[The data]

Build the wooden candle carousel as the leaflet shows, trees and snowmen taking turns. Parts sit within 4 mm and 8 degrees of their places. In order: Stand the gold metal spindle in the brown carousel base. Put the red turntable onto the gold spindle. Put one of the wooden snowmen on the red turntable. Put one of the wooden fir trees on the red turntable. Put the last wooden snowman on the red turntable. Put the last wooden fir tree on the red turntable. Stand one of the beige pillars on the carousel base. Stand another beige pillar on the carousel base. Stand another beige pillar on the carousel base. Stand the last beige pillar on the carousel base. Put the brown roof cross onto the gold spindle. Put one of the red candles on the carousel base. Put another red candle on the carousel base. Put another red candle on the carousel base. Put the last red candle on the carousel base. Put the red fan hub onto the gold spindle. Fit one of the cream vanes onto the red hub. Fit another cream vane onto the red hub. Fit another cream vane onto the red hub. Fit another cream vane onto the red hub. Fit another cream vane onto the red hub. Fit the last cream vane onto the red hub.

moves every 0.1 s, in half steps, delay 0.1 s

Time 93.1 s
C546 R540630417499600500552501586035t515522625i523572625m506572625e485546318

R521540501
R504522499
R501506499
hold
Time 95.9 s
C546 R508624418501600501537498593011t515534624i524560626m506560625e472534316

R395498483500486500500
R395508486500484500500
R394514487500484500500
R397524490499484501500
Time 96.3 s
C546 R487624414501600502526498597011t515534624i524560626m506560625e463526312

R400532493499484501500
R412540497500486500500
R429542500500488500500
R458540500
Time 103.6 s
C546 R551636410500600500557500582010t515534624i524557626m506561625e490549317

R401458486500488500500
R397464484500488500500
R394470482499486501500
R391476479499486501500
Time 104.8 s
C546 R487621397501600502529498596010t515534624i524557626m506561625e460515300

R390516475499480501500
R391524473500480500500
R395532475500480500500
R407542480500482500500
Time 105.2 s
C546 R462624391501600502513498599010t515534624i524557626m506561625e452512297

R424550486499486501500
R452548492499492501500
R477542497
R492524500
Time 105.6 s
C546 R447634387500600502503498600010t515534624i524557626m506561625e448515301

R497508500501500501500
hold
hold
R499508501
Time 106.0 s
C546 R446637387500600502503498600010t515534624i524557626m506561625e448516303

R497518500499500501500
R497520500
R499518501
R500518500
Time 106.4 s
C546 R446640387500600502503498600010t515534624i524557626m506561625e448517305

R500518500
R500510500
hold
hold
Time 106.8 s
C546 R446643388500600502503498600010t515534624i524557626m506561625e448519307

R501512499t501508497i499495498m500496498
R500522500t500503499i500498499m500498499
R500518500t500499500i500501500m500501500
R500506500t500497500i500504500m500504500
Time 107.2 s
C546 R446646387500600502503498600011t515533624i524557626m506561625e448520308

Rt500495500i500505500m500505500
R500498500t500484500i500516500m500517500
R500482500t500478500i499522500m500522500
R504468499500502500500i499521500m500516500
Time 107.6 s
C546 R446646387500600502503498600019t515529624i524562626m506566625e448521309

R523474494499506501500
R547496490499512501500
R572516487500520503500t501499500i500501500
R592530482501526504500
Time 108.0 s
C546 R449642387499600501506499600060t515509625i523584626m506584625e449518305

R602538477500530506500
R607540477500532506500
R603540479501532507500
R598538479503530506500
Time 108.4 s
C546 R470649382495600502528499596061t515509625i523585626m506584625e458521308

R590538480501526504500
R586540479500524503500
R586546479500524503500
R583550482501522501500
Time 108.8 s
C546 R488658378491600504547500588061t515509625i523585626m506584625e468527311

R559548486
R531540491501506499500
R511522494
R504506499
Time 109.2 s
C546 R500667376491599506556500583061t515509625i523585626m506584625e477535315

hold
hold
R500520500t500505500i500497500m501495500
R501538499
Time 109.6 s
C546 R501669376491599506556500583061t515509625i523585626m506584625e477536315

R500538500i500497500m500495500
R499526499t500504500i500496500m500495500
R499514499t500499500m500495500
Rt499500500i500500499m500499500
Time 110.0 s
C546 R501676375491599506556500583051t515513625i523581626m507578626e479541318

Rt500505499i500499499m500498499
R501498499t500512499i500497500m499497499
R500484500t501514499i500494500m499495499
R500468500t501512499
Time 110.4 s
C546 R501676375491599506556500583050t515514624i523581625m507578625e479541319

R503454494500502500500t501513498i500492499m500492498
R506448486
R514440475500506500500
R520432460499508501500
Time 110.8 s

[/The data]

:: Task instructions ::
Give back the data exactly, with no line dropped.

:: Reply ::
Build the wooden candle carousel as the leaflet shows, trees and snowmen taking turns. Parts sit within 4 mm and 8 degrees of their places. In order: Stand the gold metal spindle in the brown carousel base. Put the red turntable onto the gold spindle. Put one of the wooden snowmen on the red turntable. Put one of the wooden fir trees on the red turntable. Put the last wooden snowman on the red turntable. Put the last wooden fir tree on the red turntable. Stand one of the beige pillars on the carousel base. Stand another beige pillar on the carousel base. Stand another beige pillar on the carousel base. Stand the last beige pillar on the carousel base. Put the brown roof cross onto the gold spindle. Put one of the red candles on the carousel base. Put another red candle on the carousel base. Put another red candle on the carousel base. Put the last red candle on the carousel base. Put the red fan hub onto the gold spindle. Fit one of the cream vanes onto the red hub. Fit another cream vane onto the red hub. Fit another cream vane onto the red hub. Fit another cream vane onto the red hub. Fit another cream vane onto the red hub. Fit the last cream vane onto the red hub.

moves every 0.1 s, in half steps, delay 0.1 s

Time 93.1 s
C546 R540630417499600500552501586035t515522625i523572625m506572625e485546318

R521540501
R504522499
R501506499
hold
Time 95.9 s
C546 R508624418501600501537498593011t515534624i524560626m506560625e472534316

R395498483500486500500
R395508486500484500500
R394514487500484500500
R397524490499484501500
Time 96.3 s
C546 R487624414501600502526498597011t515534624i524560626m506560625e463526312

R400532493499484501500
R412540497500486500500
R429542500500488500500
R458540500
Time 103.6 s
C546 R551636410500600500557500582010t515534624i524557626m506561625e490549317

R401458486500488500500
R397464484500488500500
R394470482499486501500
R391476479499486501500
Time 104.8 s
C546 R487621397501600502529498596010t515534624i524557626m506561625e460515300

R390516475499480501500
R391524473500480500500
R395532475500480500500
R407542480500482500500
Time 105.2 s
C546 R462624391501600502513498599010t515534624i524557626m506561625e452512297

R424550486499486501500
R452548492499492501500
R477542497
R492524500
Time 105.6 s
C546 R447634387500600502503498600010t515534624i524557626m506561625e448515301

R497508500501500501500
hold
hold
R499508501
Time 106.0 s
C546 R446637387500600502503498600010t515534624i524557626m506561625e448516303

R497518500499500501500
R497520500
R499518501
R500518500
Time 106.4 s
C546 R446640387500600502503498600010t515534624i524557626m506561625e448517305

R500518500
R500510500
hold
hold
Time 106.8 s
C546 R446643388500600502503498600010t515534624i524557626m506561625e448519307

R501512499t501508497i499495498m500496498
R500522500t500503499i500498499m500498499
R500518500t500499500i500501500m500501500
R500506500t500497500i500504500m500504500
Time 107.2 s
C546 R446646387500600502503498600011t515533624i524557626m506561625e448520308

Rt500495500i500505500m500505500
R500498500t500484500i500516500m500517500
R500482500t500478500i499522500m500522500
R504468499500502500500i499521500m500516500
Time 107.6 s
C546 R446646387500600502503498600019t515529624i524562626m506566625e448521309

R523474494499506501500
R547496490499512501500
R572516487500520503500t501499500i500501500
R592530482501526504500
Time 108.0 s
C546 R449642387499600501506499600060t515509625i523584626m506584625e449518305

R602538477500530506500
R607540477500532506500
R603540479501532507500
R598538479503530506500
Time 108.4 s
C546 R470649382495600502528499596061t515509625i523585626m506584625e458521308

R590538480501526504500
R586540479500524503500
R586546479500524503500
R583550482501522501500
Time 108.8 s
C546 R488658378491600504547500588061t515509625i523585626m506584625e468527311

R559548486
R531540491501506499500
R511522494
R504506499
Time 109.2 s
C546 R500667376491599506556500583061t515509625i523585626m506584625e477535315

hold
hold
R500520500t500505500i500497500m501495500
R501538499
Time 109.6 s
C546 R501669376491599506556500583061t515509625i523585626m506584625e477536315

R500538500i500497500m500495500
R499526499t500504500i500496500m500495500
R499514499t500499500m500495500
Rt499500500i500500499m500499500
Time 110.0 s
C546 R501676375491599506556500583051t515513625i523581626m507578626e479541318

Rt500505499i500499499m500498499
R501498499t500512499i500497500m499497499
R500484500t501514499i500494500m499495499
R500468500t501512499
Time 110.4 s
C546 R501676375491599506556500583050t515514624i523581625m507578625e479541319

R503454494500502500500t501513498i500492499m500492498
R506448486
R514440475500506500500
R520432460499508501500
Time 110.8 s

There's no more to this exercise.